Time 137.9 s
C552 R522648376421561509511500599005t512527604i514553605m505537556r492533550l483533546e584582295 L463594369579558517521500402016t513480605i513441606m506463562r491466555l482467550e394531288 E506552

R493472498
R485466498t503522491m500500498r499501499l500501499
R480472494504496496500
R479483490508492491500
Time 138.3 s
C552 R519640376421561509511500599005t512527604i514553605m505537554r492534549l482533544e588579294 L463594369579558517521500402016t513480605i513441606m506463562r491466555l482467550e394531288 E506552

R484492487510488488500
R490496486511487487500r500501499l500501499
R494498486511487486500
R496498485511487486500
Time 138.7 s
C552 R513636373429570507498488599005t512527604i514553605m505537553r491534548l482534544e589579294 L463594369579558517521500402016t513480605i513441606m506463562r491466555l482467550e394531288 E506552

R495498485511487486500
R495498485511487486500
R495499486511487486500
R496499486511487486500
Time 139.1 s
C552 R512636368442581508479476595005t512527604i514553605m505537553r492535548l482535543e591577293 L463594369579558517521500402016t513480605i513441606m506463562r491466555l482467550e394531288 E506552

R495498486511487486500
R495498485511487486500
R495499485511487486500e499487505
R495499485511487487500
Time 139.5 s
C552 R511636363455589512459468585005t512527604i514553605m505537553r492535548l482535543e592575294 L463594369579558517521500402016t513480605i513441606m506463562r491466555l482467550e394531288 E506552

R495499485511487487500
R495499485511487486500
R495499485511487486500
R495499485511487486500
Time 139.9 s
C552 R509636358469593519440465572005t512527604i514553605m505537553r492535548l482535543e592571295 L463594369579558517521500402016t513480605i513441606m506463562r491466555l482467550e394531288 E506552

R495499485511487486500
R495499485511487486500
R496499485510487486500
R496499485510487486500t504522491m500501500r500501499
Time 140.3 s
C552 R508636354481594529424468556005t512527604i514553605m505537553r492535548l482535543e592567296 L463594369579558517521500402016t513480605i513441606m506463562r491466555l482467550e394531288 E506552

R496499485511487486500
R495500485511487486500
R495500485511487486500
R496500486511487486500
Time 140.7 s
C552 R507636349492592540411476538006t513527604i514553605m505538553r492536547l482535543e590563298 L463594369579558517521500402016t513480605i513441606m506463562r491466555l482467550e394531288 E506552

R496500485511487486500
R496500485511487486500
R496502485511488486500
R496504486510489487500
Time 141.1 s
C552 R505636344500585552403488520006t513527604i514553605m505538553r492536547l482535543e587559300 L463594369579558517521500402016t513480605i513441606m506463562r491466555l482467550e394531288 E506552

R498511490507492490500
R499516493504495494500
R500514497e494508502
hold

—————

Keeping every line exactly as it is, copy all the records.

Time 137.9 s
C552 R522648376421561509511500599005t512527604i514553605m505537556r492533550l483533546e584582295 L463594369579558517521500402016t513480605i513441606m506463562r491466555l482467550e394531288 E506552

R493472498
R485466498t503522491m500500498r499501499l500501499
R480472494504496496500
R479483490508492491500
Time 138.3 s
C552 R519640376421561509511500599005t512527604i514553605m505537554r492534549l482533544e588579294 L463594369579558517521500402016t513480605i513441606m506463562r491466555l482467550e394531288 E506552

R484492487510488488500
R490496486511487487500r500501499l500501499
R494498486511487486500
R496498485511487486500
Time 138.7 s
C552 R513636373429570507498488599005t512527604i514553605m505537553r491534548l482534544e589579294 L463594369579558517521500402016t513480605i513441606m506463562r491466555l482467550e394531288 E506552

R495498485511487486500
R495498485511487486500
R495499486511487486500
R496499486511487486500
Time 139.1 s
C552 R512636368442581508479476595005t512527604i514553605m505537553r492535548l482535543e591577293 L463594369579558517521500402016t513480605i513441606m506463562r491466555l482467550e394531288 E506552

R495498486511487486500
R495498485511487486500
R495499485511487486500e499487505
R495499485511487487500
Time 139.5 s
C552 R511636363455589512459468585005t512527604i514553605m505537553r492535548l482535543e592575294 L463594369579558517521500402016t513480605i513441606m506463562r491466555l482467550e394531288 E506552

R495499485511487487500
R495499485511487486500
R495499485511487486500
R495499485511487486500
Time 139.9 s
C552 R509636358469593519440465572005t512527604i514553605m505537553r492535548l482535543e592571295 L463594369579558517521500402016t513480605i513441606m506463562r491466555l482467550e394531288 E506552

R495499485511487486500
R495499485511487486500
R496499485510487486500
R496499485510487486500t504522491m500501500r500501499
Time 140.3 s
C552 R508636354481594529424468556005t512527604i514553605m505537553r492535548l482535543e592567296 L463594369579558517521500402016t513480605i513441606m506463562r491466555l482467550e394531288 E506552

R496499485511487486500
R495500485511487486500
R495500485511487486500
R496500486511487486500
Time 140.7 s
C552 R507636349492592540411476538006t513527604i514553605m505538553r492536547l482535543e590563298 L463594369579558517521500402016t513480605i513441606m506463562r491466555l482467550e394531288 E506552

R496500485511487486500
R496500485511487486500
R496502485511488486500
R496504486510489487500
Time 141.1 s
C552 R505636344500585552403488520006t513527604i514553605m505538553r492536547l482535543e587559300 L463594369579558517521500402016t513480605i513441606m506463562r491466555l482467550e394531288 E506552

R498511490507492490500
R499516493504495494500
R500514497e494508502
hold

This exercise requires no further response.